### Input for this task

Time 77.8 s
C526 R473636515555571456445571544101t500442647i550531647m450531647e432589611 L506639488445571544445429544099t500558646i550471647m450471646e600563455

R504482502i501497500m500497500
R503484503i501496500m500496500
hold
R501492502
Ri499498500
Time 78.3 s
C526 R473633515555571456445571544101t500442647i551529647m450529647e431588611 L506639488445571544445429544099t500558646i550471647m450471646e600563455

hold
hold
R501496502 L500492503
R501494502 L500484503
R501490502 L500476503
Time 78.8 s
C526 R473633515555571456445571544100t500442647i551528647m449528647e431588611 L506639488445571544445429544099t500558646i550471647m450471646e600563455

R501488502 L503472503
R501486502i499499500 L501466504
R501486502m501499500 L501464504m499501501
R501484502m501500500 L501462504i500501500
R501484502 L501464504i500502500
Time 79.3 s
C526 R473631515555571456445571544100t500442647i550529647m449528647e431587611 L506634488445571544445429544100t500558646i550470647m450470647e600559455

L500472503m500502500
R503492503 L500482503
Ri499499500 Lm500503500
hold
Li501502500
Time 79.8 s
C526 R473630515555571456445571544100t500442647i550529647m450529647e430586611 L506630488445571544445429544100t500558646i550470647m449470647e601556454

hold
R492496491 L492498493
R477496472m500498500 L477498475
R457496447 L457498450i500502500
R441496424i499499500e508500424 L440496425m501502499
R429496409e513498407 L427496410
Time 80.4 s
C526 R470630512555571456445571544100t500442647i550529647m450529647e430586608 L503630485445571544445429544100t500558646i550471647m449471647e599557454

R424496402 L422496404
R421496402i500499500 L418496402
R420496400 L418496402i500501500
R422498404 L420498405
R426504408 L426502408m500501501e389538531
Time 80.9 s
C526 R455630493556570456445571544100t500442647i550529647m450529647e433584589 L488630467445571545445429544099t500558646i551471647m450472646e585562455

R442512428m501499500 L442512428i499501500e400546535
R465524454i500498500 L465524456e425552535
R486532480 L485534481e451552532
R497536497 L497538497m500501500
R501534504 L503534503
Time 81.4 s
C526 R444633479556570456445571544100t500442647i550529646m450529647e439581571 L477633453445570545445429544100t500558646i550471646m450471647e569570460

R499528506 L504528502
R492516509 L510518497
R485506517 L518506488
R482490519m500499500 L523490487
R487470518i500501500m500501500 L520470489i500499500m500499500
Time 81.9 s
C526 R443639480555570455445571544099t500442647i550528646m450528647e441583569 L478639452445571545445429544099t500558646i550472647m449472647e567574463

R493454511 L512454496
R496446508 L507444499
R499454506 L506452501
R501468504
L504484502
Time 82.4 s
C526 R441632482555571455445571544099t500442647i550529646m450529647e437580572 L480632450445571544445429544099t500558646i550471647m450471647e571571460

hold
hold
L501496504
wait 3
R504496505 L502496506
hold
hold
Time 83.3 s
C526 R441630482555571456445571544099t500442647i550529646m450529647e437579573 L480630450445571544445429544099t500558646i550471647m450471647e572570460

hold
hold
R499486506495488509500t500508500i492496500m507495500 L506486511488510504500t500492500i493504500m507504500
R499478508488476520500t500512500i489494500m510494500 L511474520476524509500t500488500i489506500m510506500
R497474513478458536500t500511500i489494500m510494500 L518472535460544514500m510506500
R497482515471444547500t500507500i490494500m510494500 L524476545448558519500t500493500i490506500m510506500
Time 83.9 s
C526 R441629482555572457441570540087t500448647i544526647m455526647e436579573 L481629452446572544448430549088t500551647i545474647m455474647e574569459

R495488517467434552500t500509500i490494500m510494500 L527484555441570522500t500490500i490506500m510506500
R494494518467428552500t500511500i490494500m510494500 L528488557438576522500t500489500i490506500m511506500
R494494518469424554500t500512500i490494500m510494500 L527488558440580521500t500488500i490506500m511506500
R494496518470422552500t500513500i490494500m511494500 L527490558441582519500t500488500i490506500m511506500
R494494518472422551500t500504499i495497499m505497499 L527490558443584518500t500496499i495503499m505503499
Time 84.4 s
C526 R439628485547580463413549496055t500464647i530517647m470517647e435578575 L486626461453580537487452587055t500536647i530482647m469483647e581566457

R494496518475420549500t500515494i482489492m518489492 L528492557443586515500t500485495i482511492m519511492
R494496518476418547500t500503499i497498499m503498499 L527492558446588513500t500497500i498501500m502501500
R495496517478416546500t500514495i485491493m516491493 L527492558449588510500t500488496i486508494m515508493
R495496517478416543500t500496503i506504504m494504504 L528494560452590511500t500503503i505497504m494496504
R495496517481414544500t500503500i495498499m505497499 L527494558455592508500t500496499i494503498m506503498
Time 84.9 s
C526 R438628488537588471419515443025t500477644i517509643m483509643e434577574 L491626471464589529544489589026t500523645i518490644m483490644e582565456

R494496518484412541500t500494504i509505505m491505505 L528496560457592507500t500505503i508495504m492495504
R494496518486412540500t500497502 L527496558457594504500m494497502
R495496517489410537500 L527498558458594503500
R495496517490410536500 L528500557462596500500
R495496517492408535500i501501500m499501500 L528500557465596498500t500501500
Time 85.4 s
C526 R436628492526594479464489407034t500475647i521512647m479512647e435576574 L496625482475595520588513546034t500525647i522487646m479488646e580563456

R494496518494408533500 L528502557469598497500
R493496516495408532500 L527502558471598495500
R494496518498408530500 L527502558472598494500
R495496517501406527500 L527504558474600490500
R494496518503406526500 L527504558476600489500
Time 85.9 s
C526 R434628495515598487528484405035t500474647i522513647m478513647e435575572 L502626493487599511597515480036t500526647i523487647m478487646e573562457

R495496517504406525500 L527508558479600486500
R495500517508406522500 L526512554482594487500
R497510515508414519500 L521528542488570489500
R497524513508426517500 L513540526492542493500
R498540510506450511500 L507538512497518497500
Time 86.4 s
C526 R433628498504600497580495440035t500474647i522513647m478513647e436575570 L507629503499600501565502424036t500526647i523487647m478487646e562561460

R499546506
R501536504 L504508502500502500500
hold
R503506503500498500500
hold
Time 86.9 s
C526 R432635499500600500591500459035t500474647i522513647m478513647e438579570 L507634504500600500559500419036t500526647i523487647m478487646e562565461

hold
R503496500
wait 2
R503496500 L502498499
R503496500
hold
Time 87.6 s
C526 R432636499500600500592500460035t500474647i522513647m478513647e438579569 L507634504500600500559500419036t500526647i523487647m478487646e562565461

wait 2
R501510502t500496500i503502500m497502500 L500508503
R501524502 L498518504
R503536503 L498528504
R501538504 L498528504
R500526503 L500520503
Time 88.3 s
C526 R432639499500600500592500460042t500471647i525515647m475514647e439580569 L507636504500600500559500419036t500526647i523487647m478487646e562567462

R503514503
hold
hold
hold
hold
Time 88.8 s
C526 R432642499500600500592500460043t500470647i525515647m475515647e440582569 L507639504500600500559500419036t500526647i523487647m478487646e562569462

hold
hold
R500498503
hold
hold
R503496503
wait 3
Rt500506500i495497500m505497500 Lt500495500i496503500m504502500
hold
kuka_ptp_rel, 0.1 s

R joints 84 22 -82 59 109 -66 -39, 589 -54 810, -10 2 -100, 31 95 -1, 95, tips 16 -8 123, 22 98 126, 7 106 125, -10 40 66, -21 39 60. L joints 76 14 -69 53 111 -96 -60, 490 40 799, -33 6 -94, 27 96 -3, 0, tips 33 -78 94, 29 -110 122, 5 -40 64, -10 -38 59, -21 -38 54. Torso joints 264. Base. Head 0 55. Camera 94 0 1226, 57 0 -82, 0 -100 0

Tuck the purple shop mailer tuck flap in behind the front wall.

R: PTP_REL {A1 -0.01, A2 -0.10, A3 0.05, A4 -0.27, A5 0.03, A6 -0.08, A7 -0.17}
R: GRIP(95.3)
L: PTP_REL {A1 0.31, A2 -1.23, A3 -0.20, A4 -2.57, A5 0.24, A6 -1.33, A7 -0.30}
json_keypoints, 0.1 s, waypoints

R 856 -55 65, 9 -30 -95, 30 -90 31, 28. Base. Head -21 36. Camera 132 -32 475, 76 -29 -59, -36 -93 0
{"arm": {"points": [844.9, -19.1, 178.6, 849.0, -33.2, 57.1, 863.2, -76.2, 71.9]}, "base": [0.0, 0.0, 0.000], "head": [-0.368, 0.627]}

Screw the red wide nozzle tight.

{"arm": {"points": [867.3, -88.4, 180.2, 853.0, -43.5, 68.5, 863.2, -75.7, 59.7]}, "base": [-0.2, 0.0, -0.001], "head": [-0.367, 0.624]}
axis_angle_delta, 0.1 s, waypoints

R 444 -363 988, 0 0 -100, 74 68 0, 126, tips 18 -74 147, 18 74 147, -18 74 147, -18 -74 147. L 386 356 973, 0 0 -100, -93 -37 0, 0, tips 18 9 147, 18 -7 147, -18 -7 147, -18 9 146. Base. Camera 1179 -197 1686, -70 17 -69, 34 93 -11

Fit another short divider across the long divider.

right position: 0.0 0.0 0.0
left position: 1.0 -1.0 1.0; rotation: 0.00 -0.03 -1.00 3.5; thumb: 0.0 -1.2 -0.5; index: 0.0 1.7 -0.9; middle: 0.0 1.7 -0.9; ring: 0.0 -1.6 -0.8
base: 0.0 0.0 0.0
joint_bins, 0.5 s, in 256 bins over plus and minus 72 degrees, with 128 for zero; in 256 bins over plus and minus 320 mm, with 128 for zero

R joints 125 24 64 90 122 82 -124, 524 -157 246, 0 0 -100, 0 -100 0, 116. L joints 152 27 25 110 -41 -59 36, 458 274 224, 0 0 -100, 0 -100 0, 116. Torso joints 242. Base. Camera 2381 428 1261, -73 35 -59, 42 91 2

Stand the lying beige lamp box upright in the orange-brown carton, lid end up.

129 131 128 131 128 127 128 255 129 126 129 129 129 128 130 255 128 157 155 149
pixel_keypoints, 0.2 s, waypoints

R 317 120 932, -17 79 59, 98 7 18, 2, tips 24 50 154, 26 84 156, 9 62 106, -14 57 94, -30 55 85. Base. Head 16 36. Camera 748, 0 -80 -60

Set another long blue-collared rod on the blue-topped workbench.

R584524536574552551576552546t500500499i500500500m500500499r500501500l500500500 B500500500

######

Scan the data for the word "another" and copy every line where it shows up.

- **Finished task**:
Fit another short divider across the long divider.
Set another long blue-collared rod on the blue-topped workbench.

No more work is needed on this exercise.